Dijo Tang Anqi en voz baja, con la cabeza gacha y una mirada astuta en la comisura de los labios.
Semejante táctica para lidiar con este tipo de chico ingenuo siempre era efectiva.
¡Nunca había fallado!
Xia Bei entrecerró los ojos, escrutándola.
Antes, cuando bebió un poco, ya había sentido que algo no iba bien.
Su comportamiento, su tono, parecían muy inocentes, como los de una estudiante, pero no había ninguna sinceridad.
¡Parecía una estafadora!
Todo es una actuación, ¿no?
¡La historia de que era estudiante en la Universidad de Comunicación probablemente también era mentira!
Afirmar que no hacía ese tipo de cosas también era probablemente falso.
Si no, ¿por qué propondría activamente un trato así?
¡Debía de haber caído hacía mucho tiempo, a diferencia de Yanyan!
Xia Bei sintió un escalofrío en el corazón y su mirada se volvió algo indiferente.
Pero pensó que aún necesitaba su ayuda, así que no se negó y, mostrando una expresión ligeramente ansiosa, fingió estar emocionado: —¿De…
de verdad?
¿No seguirás siendo virgen?
—¡Sí!
¡Así es!
¡Ni siquiera he salido con un novio!
—dijo Tang Anqi, enarcando las cejas, extremadamente orgullosa.
¡Un chico tan joven, con la mente tan sucia, pero tan ingenuo, era realmente demasiado fácil de engañar!
—¡Eso es genial!
Dijo Xia Bei con entusiasmo: —¿Entonces…
cuánto será?
—Esto…
no sé, nunca lo he hecho, ¡dame lo que te parezca bien!
—dijo Tang Anqi, levantando la vista, con los ojos tímidos como los de una niña.
—¡Ah, sí!
¿Diez mil?
¡Qué tal veinte mil!
¡Treinta mil también sirve!
Ella había dicho claramente que le diera lo que le pareciera bien, pero cuando el precio era bajo, mantenía la cabeza gacha, en silencio, hasta que Xia Bei lo subió a cincuenta mil.

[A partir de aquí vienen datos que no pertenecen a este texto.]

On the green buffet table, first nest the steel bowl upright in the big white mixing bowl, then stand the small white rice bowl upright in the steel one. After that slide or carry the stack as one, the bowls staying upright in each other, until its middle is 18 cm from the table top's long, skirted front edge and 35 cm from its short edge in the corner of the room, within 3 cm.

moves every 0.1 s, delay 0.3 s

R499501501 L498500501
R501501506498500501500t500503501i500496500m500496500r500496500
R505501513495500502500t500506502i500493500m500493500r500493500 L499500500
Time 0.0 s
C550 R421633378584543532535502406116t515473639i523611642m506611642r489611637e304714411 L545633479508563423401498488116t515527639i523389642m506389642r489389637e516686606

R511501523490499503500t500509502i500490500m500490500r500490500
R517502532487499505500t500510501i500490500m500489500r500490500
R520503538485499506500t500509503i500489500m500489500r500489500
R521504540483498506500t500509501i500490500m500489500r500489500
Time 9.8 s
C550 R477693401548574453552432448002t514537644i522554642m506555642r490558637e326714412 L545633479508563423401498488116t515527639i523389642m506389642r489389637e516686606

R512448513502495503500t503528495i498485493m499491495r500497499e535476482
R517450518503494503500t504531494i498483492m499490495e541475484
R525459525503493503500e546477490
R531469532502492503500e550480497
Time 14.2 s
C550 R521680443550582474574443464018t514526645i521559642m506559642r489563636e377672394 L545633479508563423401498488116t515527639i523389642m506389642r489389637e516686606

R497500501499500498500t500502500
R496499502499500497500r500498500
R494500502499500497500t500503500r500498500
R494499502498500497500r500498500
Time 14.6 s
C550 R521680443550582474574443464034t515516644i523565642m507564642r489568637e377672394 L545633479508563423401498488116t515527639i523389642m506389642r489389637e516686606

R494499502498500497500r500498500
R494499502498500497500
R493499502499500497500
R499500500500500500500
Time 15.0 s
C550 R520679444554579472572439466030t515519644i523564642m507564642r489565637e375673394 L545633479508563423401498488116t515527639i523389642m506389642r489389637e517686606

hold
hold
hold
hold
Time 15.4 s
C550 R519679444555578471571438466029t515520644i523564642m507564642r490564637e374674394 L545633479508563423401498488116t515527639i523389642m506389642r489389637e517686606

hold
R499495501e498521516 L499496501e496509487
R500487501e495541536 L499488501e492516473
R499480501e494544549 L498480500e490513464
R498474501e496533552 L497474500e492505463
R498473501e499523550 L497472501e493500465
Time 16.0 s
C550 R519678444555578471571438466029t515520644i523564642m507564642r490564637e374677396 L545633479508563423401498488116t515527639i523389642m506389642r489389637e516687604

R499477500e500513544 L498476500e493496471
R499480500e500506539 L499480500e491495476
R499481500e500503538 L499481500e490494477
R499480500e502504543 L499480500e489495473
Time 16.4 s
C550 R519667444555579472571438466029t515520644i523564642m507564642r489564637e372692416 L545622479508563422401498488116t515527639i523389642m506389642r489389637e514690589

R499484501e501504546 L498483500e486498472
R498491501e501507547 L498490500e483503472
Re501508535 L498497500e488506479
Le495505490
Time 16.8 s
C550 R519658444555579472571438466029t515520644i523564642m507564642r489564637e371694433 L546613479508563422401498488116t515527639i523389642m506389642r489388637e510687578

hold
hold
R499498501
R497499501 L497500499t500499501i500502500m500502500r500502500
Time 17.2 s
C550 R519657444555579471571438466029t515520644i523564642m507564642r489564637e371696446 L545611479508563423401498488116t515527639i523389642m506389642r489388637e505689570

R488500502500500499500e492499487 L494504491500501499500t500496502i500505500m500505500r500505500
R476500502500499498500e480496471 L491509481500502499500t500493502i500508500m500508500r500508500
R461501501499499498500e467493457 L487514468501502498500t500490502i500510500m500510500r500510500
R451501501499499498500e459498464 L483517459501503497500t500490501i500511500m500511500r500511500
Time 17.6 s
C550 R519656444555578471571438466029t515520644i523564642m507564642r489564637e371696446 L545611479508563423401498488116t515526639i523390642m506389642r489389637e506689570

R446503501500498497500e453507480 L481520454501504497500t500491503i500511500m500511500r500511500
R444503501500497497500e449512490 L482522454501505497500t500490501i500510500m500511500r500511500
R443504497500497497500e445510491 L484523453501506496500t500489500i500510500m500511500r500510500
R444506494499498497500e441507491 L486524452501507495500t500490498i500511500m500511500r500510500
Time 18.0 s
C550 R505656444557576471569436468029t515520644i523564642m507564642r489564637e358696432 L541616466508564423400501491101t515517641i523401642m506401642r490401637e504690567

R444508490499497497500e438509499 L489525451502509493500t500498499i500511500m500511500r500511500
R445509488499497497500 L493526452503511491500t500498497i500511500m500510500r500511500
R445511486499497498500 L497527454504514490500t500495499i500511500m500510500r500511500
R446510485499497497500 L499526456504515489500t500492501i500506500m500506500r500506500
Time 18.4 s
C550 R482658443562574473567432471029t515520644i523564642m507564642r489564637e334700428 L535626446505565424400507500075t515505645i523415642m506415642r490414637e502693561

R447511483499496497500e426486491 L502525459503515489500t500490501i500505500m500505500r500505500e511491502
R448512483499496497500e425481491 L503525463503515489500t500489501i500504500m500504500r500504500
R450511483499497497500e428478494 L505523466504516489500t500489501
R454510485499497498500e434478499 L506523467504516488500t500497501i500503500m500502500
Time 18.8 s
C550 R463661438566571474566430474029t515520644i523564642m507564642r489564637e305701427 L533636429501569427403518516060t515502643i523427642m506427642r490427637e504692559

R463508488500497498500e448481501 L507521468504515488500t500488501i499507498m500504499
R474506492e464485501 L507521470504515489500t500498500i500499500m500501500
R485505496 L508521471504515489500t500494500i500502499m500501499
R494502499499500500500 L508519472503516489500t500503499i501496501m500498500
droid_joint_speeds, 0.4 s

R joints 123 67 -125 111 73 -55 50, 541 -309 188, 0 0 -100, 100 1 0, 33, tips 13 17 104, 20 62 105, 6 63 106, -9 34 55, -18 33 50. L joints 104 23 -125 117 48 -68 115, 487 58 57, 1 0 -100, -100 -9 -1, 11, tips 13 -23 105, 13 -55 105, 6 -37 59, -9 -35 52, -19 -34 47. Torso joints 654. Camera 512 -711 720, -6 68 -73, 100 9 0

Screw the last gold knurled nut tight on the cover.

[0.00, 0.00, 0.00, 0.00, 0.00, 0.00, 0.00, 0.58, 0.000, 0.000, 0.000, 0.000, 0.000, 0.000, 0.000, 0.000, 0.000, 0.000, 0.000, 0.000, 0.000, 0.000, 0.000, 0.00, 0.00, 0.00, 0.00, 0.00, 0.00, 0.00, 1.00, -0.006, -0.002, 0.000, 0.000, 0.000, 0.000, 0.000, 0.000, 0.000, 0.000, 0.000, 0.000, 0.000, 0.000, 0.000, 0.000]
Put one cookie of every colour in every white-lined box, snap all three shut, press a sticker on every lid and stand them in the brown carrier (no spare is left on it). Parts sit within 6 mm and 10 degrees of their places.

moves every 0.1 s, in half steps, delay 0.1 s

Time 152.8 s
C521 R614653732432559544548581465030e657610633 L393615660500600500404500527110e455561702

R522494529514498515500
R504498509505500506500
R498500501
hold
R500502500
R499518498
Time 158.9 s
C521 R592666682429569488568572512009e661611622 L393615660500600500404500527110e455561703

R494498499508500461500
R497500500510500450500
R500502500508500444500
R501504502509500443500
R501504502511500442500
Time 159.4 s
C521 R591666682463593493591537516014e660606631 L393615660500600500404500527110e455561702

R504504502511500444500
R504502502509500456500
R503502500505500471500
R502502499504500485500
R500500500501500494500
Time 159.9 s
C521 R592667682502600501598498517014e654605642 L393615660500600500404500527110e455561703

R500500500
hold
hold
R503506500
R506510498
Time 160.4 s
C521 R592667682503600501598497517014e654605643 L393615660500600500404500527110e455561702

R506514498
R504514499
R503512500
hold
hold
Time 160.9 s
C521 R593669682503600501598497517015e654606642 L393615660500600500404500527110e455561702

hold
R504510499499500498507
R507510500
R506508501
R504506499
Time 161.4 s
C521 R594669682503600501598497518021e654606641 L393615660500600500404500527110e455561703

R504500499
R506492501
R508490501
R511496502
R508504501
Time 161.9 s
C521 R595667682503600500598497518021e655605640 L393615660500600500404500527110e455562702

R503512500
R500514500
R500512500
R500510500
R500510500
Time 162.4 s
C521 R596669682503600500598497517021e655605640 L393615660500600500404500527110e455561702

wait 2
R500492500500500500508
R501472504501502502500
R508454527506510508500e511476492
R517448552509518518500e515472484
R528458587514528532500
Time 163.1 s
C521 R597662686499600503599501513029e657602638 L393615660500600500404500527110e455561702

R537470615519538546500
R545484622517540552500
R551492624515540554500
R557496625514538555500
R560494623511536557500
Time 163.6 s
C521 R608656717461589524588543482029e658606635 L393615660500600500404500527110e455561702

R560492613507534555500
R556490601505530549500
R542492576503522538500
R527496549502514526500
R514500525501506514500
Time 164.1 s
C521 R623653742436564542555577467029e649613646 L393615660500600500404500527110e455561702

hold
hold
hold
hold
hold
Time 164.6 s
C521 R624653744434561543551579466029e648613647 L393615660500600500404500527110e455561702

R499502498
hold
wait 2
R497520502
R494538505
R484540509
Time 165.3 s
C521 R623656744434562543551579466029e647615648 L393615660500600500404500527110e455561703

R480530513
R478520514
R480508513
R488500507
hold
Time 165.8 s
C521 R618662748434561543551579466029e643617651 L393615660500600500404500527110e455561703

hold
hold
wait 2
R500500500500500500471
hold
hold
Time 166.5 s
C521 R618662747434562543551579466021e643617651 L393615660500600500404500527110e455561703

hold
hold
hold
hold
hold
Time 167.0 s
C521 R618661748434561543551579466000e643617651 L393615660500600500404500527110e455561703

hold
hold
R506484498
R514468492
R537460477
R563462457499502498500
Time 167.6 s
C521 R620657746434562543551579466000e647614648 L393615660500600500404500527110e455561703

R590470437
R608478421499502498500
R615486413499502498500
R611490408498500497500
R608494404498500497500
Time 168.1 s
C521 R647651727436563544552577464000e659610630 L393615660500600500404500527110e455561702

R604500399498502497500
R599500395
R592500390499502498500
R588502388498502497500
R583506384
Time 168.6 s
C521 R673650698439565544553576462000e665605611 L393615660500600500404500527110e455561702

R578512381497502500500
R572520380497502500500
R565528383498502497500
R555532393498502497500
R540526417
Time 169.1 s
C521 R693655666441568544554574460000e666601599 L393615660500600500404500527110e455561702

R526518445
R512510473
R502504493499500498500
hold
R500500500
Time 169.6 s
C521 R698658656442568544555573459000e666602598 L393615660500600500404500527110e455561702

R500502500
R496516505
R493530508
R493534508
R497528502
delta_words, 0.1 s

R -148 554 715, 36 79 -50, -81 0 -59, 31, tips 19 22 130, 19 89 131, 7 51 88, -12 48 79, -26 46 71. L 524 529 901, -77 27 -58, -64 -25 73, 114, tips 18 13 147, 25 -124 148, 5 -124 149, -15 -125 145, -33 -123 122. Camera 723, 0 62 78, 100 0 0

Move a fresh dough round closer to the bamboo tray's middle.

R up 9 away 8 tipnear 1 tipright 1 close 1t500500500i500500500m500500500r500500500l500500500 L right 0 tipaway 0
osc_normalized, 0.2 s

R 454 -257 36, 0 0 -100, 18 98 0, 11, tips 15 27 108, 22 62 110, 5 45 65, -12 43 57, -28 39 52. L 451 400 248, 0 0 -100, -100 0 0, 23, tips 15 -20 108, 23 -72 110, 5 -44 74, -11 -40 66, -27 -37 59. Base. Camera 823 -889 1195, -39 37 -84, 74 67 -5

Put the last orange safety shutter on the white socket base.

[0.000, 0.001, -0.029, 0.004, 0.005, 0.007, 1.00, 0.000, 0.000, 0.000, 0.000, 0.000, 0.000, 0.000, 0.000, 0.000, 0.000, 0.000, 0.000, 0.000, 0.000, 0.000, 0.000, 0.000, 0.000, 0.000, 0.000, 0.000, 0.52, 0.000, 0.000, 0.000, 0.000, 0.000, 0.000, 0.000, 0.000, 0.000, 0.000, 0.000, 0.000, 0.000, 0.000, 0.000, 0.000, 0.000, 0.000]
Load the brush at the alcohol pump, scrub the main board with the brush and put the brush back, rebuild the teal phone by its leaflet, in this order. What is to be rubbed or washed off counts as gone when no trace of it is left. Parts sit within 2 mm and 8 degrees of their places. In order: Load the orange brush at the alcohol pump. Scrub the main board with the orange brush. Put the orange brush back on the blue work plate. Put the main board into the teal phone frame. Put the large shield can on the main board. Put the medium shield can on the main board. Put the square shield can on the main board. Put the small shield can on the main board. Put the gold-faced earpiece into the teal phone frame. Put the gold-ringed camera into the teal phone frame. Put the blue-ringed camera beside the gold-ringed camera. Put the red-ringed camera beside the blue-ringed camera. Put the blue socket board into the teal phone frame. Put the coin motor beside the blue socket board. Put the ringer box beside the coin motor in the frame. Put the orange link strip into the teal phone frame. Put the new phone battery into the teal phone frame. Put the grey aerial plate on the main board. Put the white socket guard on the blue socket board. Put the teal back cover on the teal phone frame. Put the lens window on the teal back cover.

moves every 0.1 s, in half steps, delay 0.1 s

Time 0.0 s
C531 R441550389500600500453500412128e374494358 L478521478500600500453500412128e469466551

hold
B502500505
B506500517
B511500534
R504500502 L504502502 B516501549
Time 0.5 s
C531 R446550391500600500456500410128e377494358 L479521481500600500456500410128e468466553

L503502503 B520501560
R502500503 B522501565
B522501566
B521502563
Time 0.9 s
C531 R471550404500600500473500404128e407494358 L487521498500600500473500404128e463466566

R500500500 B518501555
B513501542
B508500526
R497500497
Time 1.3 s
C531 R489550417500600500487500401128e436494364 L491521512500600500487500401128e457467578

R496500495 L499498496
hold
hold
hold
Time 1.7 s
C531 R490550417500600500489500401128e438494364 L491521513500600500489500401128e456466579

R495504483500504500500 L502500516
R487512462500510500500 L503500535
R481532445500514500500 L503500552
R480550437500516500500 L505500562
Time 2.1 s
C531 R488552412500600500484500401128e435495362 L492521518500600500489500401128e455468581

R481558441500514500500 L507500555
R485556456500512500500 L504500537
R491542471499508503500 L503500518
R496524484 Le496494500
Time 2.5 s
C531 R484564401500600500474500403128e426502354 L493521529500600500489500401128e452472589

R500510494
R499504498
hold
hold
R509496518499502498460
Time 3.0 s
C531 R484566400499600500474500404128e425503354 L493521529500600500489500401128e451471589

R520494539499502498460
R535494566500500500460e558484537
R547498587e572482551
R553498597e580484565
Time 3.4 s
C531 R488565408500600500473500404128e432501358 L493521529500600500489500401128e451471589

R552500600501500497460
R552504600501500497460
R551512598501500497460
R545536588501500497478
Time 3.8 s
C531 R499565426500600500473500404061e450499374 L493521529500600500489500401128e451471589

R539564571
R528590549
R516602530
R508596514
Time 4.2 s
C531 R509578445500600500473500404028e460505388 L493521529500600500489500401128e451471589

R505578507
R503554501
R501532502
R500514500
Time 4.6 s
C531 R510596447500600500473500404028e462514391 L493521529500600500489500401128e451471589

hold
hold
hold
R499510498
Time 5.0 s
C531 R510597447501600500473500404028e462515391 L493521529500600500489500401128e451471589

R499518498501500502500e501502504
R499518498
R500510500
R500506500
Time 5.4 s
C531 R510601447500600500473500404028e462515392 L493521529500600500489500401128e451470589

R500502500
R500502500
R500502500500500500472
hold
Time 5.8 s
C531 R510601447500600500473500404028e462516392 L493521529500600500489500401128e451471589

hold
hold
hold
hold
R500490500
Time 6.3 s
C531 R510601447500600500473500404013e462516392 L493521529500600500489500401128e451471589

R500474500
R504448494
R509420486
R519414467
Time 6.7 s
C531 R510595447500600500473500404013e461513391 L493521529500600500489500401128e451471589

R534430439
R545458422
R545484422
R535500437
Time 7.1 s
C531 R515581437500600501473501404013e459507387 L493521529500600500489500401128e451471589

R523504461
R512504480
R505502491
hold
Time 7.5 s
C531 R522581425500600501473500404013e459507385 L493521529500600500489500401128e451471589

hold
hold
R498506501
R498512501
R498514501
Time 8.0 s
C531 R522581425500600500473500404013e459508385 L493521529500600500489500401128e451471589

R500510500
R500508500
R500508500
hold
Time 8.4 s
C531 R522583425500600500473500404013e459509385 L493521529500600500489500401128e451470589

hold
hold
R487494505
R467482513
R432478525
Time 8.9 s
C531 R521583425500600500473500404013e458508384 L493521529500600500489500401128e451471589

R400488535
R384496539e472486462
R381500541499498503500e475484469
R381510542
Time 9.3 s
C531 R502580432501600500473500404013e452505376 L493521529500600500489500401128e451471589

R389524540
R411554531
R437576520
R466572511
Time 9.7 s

Entonces levantó la vista, de nuevo con una mirada tímida: —¡Vale, así está bien!
En realidad, no me importa mucho, me gustas bastante, hermanito.
Si no, no aceptaría este tipo de cosas.
Yo también soy exigente, tiene que ser alguien que me llame la atención.
Al escuchar esto, Xia Bei sintió ganas de poner los ojos en blanco.
—Hermanito, ¡brindemos!
Tang Anqi sirvió el vino, se lo entregó, bebiendo y rellenando, instándole constantemente a beber.
Mientras consiguiera emborrachar a este tipo, sería fácil manejarlo, quitarle el dinero y abandonarlo.
Pero copa tras copa, él seguía animado después de un vaso entero, lo que la hizo chasquear la lengua.
—Hermanito, ¡pidamos otra botella!
¡Bebe!
Conocerte hoy me hace feliz, por supuesto que tengo que beber un poco más…
—dijo.
Después de pedir otra botella, siguió instándole a beber, pero sin importar cuánto bebía ella, este tipo simplemente no se emborrachaba, lo que empezó a asustarla un poco.
—Hermanito, ¿qué tal si me das el dinero primero?
¡Luego nos vamos!
Tang Anqi estaba realmente asustada y esperaba estafarle el dinero primero.
—¿Dártelo ahora?
¿No estamos bebiendo todavía?
¡Espera a que lleguemos al hotel y entonces te lo daré!
—se negó Xia Bei.
No era tonto, por supuesto que no caería en la trampa y, en su lugar, empezó a instarla a beber, copa a copa, queriendo avergonzarla.
—¡Uf!
Hermanito, no puedo, no puedo beber más, entonces…
¡vámonos ya!
¡A una habitación!
Después de unas cuantas copas más, Tang Anqi se sintió mareada y estaba realmente asustada.
Al ver que no podía conseguir el dinero allí, decidió a regañadientes ir al hotel con él, pensando que ya encontraría la forma de escapar una vez que llegaran.
—¡De acuerdo!
Ella fue a cambiarse de ropa: un suéter y pantalones largos.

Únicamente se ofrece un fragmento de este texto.